The verses, said to be the last written by the bard and published in posthumously in 1973 as "Shesh Lekha" were later translated into English by writer, poet and film producer Pritish Nandy. The 1941 poems have now inspired artist Paresh Maity's new watercolours, which are currently showcased in the national capital.
The 15 works of art organised by the Art Alive Gallery are being exhibited at the National Gallery of Modern Art till August 28, 2011.
"Rather than an ode to the End to me these texts appear an eager fervent invitation to a new subliminal beginning. In my works I have attempted to capture this keenness, this sublimity," says Maity who points out that he grew up studying the poet's work and finds it "immensely fascinating."
The artist who began his career with landscape scenery moved on to representations of the human form to his recent bold and graphic paintings that sport strong colour and unusual croppings.

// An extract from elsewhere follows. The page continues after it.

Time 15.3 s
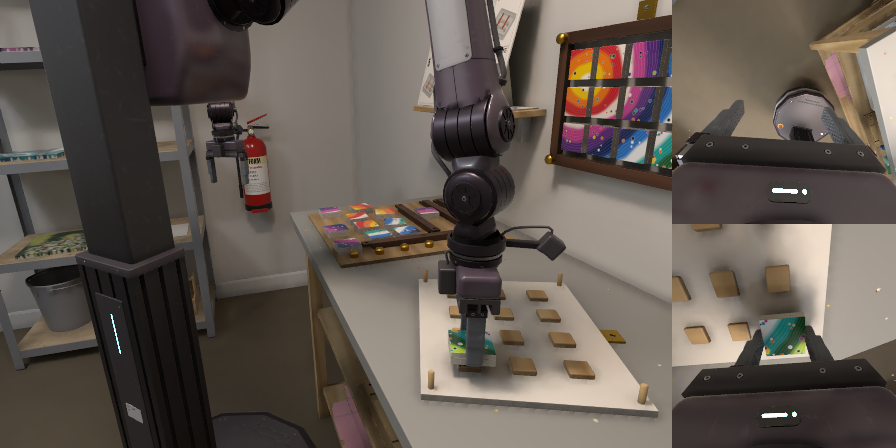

Awarded the Nobel Prize for his "profoundly sensitive fresh and beautiful verse", the current exhibition say organisers is "an attempt to uncover a new Tagore, one hitherto unknown to readers, burdened by thoughts of impending cessation and yet unsurpassable in his calmness, in his eager admiration for and final willing submission in the hands of the unknown."
Among the works being shown are "Forts in the Moonless Night" and the "There Comes the Moon", "The Raga of Spring" and the "In the Fifth year of Marriage".
The poems, considered by many to be some of the poet's finest works contains "a sense of serene melancholy" and reiterates a "triumphant theme that in death there is nothing to fear."
Maity says he drew inspiration from "not the obvious pall that stealthily hovers over the source of his inspiration but rather the mystical, surreal aspects of a poet's invocation to the ultimate unknown."
"After Pritish suggested I go through the poems and do artworks based on them, we planned to do the exhibition in January," says the artist.
Maity imbibes within his familiar landscape the intricacies of Tagore's words, bits of his own atmosphere, his chair, his window etc. The artist's works graze against and away from Tagore, moving simultaneously from the mundane to the transcendental.
Organisers say the exhibition is scheduled to travel to Mumbai and Kolkata later this year.